Cook County’s fall this year from Judicial Hellholes rankings to the Watch List is the result of a relatively quiet year there. Nevertheless, no substantive civil justice reforms have been undertaken in Illinois, and Chicagoland maintains its reputation as one of the most plaintiff-friendly areas in the United States. That reputation, in part, explains why a recent survey of CEOs cited Illinois as the third worst state in which to do business.
Take, for instance, the case of Dominic Choate, who, while hanging out with his teenage friends, decided to impress his girlfriend by jumping on a moving freight train. He ignored posted warning signs and made not one, but three attempts to jump onboard the train – ultimately losing his leg below the knee when he slipped. He had been caught on the tracks before and warned by his mother to stay away from trains or he could get seriously hurt. So who is at fault? The Cook County Circuit Court initially made the correct decision by dismissing the case in favor of the railroad on the grounds that jumping on a train was an “open and obvious danger,” but later reversed itself and allowed the case to proceed to a jury. A jury returned a $6.5 million verdict against the railroad, which was reduced to $3.9 million to reflect the plaintiff’s apparent 40 percent share of responsibility. This summer, the First District Appellate Court upheld the verdict and, in doing so, relied on the figures of an expert for the plaintiff who vastly underestimated the cost of surrounding thousands of feet of track with a chain-link fence and placing an overpass above the tracks, as well as the likely ineffectiveness of such measures. Unless the Illinois Supreme Court overturns the trial and appellate courts, this case will signal all property owners in the state that they can ultimately be left on the hook for trespassers’ injuries, even when evidence shows trespassers appreciated the risks and made poor decisions.
But there may be reason for some optimism. Two years ago, when Cook County clinched the #3 Judicial Hellhole spot, this report noted an absurd case in which an emergency siren manufacturer was hit with a $425,000 verdict because its sirens were defectively loud.

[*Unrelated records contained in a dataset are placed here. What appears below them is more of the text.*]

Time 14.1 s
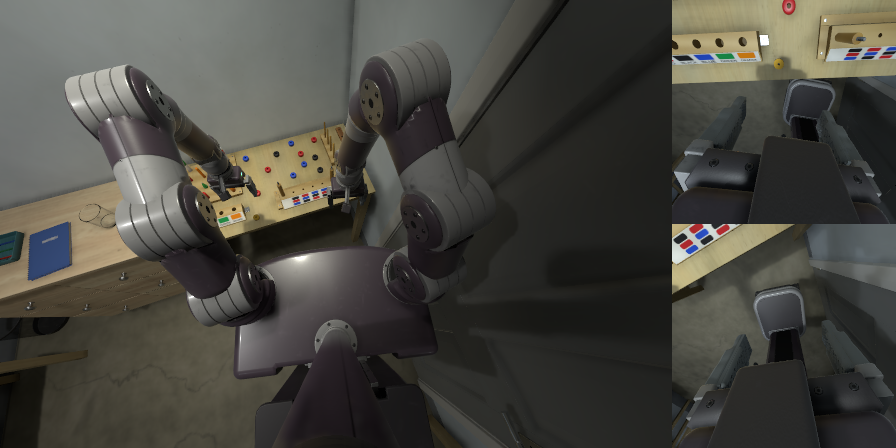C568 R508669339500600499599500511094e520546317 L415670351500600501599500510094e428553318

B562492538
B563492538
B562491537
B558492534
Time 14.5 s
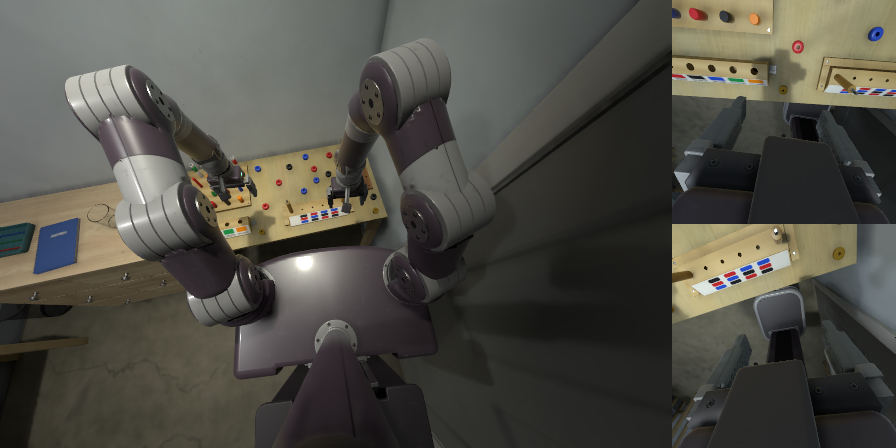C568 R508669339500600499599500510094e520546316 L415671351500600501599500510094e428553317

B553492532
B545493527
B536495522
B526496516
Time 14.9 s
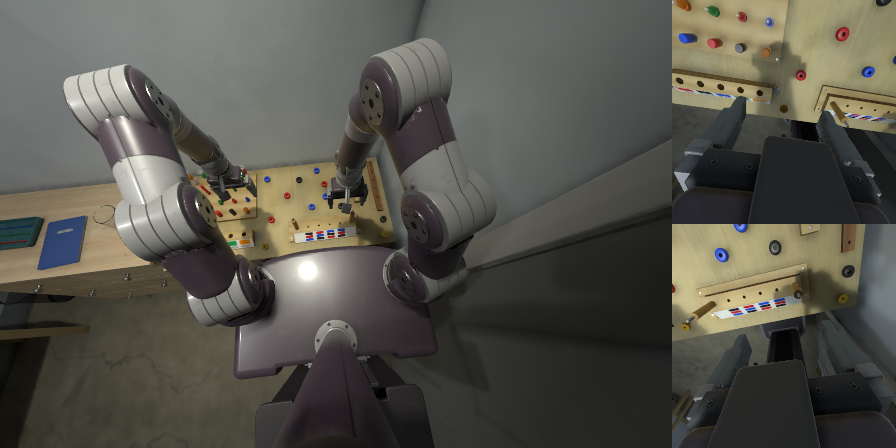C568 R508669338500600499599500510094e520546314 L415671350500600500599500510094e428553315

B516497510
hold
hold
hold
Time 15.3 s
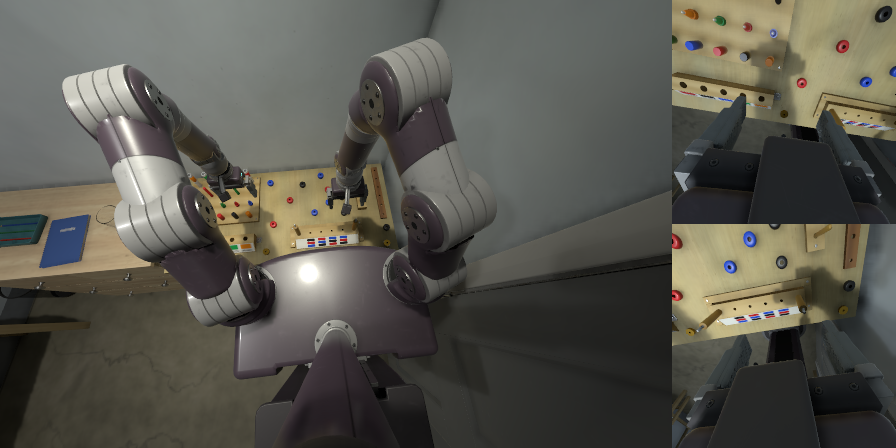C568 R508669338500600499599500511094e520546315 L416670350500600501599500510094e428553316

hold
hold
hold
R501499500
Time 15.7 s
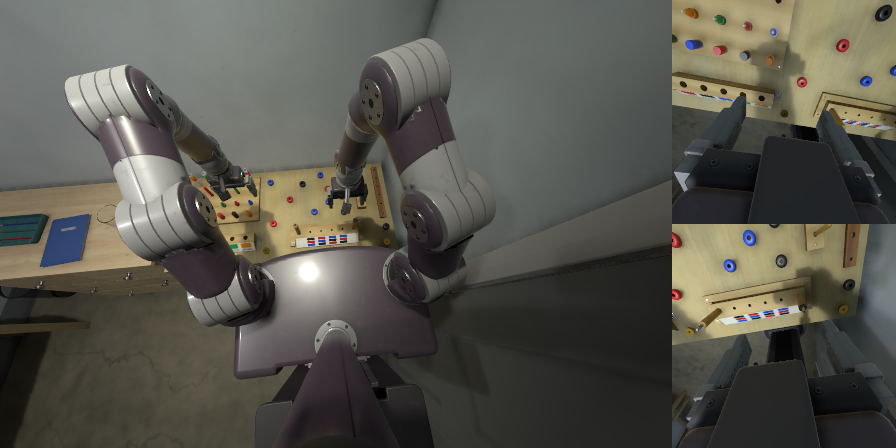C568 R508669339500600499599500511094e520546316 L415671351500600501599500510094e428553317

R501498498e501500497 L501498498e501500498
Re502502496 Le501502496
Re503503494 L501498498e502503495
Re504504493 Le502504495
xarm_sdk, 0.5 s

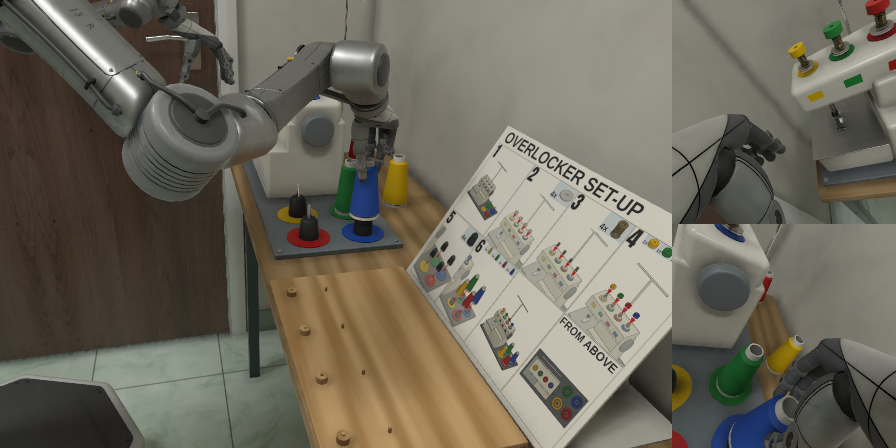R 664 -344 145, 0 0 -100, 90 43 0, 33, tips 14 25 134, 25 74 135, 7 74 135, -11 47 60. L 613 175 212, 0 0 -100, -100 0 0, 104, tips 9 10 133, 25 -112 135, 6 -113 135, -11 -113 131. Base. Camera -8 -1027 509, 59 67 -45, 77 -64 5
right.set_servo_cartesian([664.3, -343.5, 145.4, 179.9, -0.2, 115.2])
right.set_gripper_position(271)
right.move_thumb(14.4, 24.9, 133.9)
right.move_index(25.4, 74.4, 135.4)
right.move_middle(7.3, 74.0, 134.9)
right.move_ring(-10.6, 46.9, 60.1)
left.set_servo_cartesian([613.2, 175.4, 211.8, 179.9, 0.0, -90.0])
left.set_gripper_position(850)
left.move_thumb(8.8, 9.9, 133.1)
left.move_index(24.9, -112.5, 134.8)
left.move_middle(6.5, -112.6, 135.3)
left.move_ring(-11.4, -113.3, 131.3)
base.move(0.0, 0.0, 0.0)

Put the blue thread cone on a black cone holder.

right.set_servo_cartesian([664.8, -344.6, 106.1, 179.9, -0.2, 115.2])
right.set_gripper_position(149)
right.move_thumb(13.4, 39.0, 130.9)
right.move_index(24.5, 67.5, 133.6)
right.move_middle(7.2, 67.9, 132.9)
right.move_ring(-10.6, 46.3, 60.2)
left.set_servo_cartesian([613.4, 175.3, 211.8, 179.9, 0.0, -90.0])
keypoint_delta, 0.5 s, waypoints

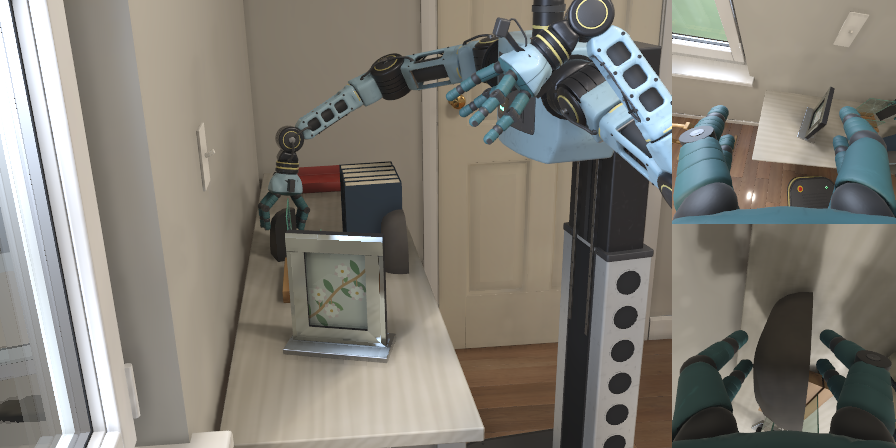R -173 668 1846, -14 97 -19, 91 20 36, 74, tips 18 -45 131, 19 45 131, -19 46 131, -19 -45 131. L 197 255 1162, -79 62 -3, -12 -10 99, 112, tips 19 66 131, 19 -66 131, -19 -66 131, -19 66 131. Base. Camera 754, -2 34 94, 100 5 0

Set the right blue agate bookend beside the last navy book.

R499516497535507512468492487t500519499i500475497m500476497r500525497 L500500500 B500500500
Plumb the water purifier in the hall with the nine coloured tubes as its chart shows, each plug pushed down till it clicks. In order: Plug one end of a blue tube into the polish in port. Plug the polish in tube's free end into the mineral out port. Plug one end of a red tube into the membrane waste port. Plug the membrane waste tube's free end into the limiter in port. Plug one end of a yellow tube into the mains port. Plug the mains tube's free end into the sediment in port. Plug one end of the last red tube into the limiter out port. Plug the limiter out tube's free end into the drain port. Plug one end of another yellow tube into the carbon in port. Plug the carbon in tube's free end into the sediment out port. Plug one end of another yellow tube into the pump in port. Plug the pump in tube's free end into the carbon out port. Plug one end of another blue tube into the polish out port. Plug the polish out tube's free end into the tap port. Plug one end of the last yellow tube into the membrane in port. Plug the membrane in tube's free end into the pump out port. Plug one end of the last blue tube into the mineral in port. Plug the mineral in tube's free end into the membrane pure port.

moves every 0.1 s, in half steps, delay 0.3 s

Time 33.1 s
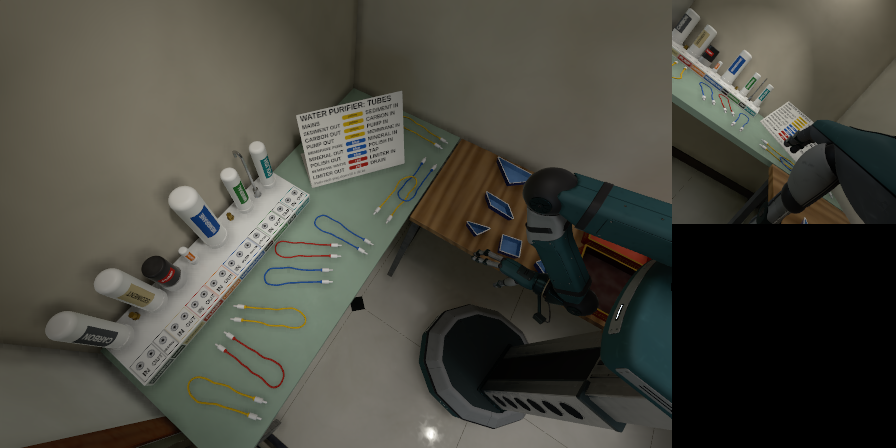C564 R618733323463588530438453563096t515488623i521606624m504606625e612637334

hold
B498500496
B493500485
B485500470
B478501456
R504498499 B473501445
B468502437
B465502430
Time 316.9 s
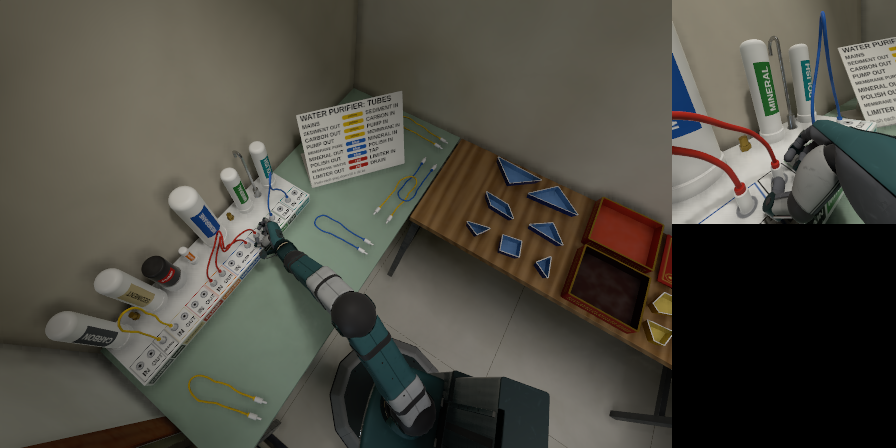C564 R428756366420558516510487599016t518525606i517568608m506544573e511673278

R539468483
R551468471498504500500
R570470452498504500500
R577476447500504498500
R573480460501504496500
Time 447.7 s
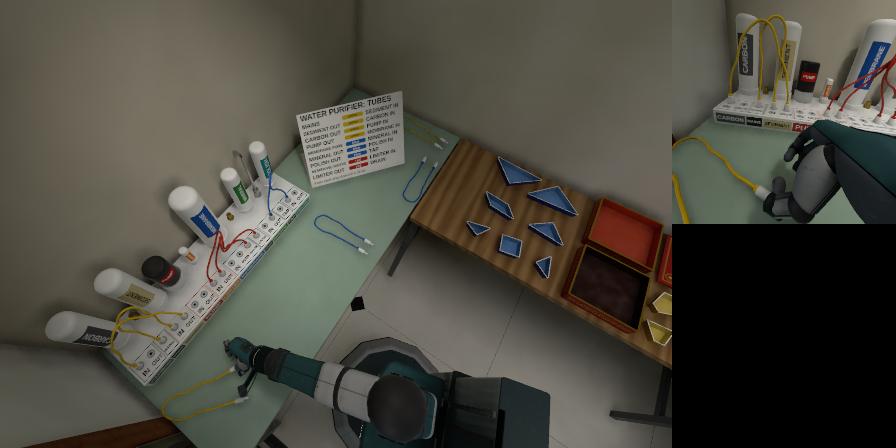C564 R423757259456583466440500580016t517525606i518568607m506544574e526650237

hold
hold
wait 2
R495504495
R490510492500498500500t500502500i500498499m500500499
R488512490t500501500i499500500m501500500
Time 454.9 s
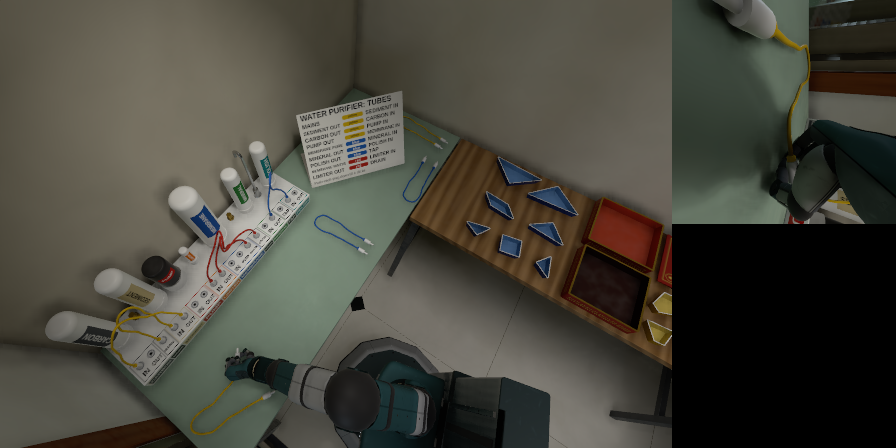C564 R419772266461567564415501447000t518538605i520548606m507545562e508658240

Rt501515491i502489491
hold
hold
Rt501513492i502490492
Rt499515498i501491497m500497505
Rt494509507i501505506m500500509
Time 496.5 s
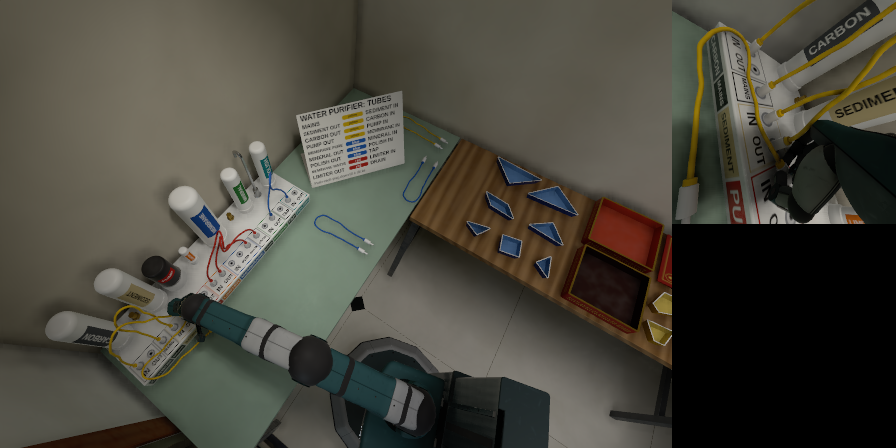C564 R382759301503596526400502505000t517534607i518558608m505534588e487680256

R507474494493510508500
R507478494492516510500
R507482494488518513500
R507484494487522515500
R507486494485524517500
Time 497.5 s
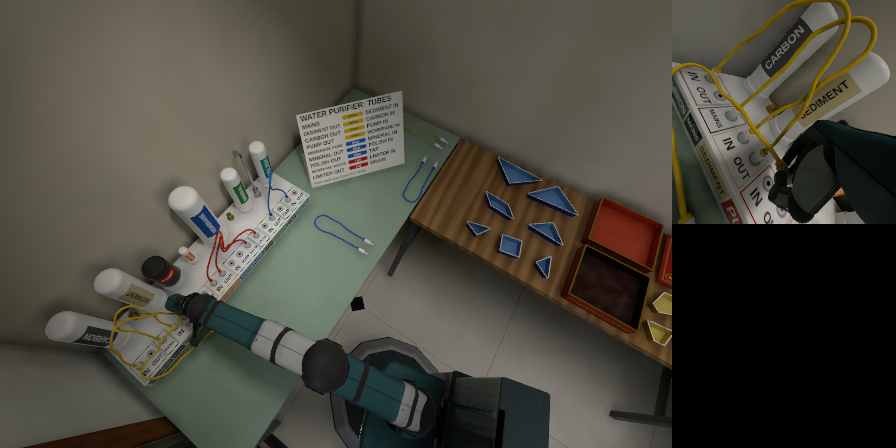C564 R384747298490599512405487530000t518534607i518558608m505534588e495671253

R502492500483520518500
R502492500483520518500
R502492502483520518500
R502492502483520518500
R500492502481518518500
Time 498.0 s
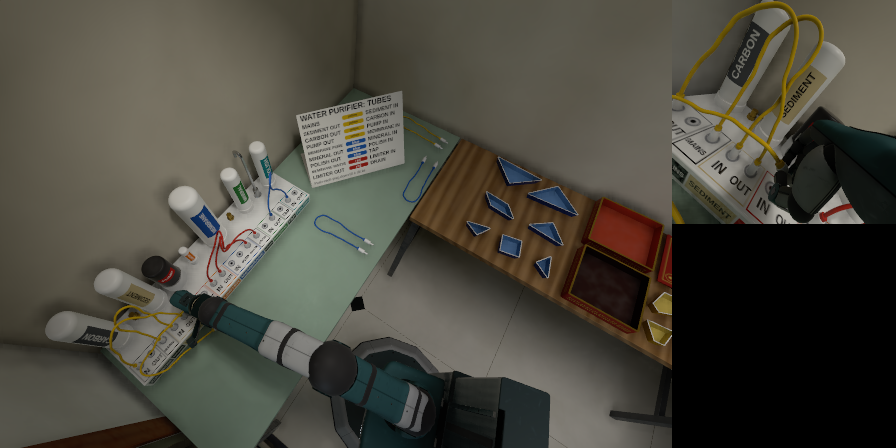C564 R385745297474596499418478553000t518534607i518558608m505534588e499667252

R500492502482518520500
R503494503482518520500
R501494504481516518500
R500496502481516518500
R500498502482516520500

While such cases had been dismissed in other states, a Cook County jury, with less than two hours of deliberation, found that Federal Signal was responsible for the hearing loss of firefighters riding to emergencies. Obviously it is essential that sirens are loud both for the protection of the firefighters and the public. The 2009 verdict is still on appeal, but since that time the company has won 16 of the 17 similar trials in Pennsylvania. This November another such lawsuit went to trial in Cook County and ended in a defense verdict.
The lack of faith in Cook County’s civil justice system may stem, in part, from the Chicago-style party politics used to select its judges. In Cook County, getting “slated” for a judgeship is really about whom you know and whether you have paid your dues to the dominant Democratic Party there. The process undoubtedly results in some well-qualified judges, but it is clear that the candidates’ legal credentials are secondary to party loyalty in the nominating process. Even when voters have rejected judges at the ballot, the practice of the Illinois Supreme Court for many years has been to reappoint them to the Cook County Circuit Court bench – by recalling “retired” judges. This year the state’s high court pledged to discontinue this practice.